Field Guide · term

Also known as: collinear array, colinear antenna, stacked dipole

A collinear antenna is an array of several radiating elements arranged end-to-end along a single vertical line and driven in phase, so their fields add toward the horizon.1 Unlike a Yagi, it stays omnidirectional in azimuth; the gain comes purely from compressing the vertical radiation pattern into a flatter, disc-like lobe. It is the standard high-gain base-station vertical for VHF/UHF.

λ/2 phasing λ/2 λ/2 collinear: thin, low-angle single element (fatter)
Stacking co-phased half-wave sections squashes the vertical pattern into a thin disc aimed at the horizon, adding gain while staying omnidirectional.

How it works

A single dipole or monopole radiates in a fat doughnut — much of its energy goes at steep angles into the sky and the ground, wasted for terrestrial work. A collinear stacks two or more half-wave elements vertically and feeds them so their currents are in phase. In the horizontal plane the fields from all sections add directly; at angles above and below the horizon they arrive with path differences that make them partly cancel. The net effect is array gain: the same total power is squeezed into a thinner, lower-angle lobe, raising signal strength toward distant stations near the horizon.

The engineering problem is keeping the elements in phase. Simply butting half-wave rods together would put adjacent sections out of phase, because current reverses every half wavelength. Collinears solve this with phasing sections between the radiating elements: quarter-wave stubs, folded loops, or coaxial phase-reversal sections (as in the popular “coco” coaxial-collinear) that flip the phase back so every radiating segment adds in step. The more sections stacked, the higher the gain — typically 3 dBd for a two-element collinear up toward 6–9 dBd for tall commercial verticals — but the vertical beamwidth narrows accordingly.
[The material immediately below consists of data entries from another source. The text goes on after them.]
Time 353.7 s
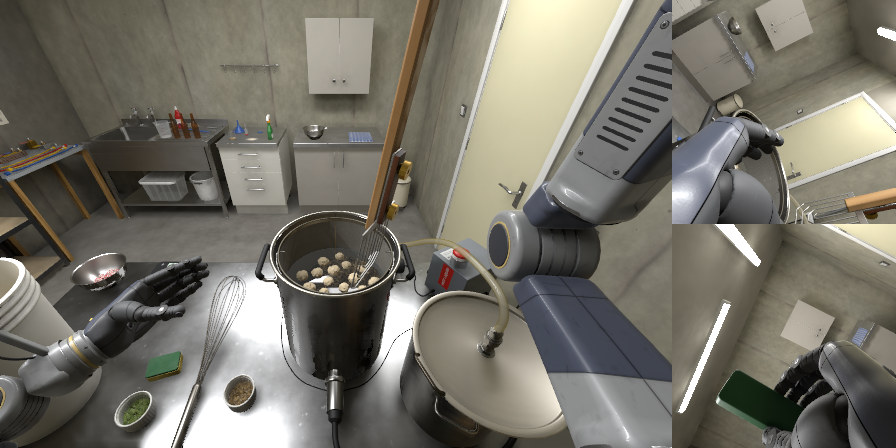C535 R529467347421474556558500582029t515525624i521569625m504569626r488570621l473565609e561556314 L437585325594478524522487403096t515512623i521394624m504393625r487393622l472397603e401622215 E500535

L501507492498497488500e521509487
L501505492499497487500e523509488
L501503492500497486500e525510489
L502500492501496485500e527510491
That narrow vertical lobe is the main caveat. A high-gain collinear aimed flat at the horizon can underperform for very local, high-angle signals — a nearby site up a hill may sit in a pattern null. Height and a clear horizon are what let the low-angle gain pay off.

Relevance to SDR

For a fixed SDR scanning station a collinear is the go-to when you want more range without giving up omnidirectional coverage. Because it hears all directions at once, it suits scanning a region full of trunking sites, and its extra low-angle gain pulls in weak distant signals that a plain quarter-wave ground-plane would miss. Its vertical polarization matches land-mobile P25, DMR, and NXDN traffic.

GopherTrunk is a receive-only decoder and benefits from the improved signal-to-noise a collinear provides, with no configuration needed. The trade-offs versus other antennas are the usual ones: a discone covers far more bandwidth at lower gain, and a Yagi gives more gain but only in one direction. A collinear occupies the middle ground — band-limited, omnidirectional, and higher-gain than a single vertical.

Sources

  1. Collinear antenna array — Wikipedia, for the in-phase stacked-element principle, phasing sections, and horizon-directed gain.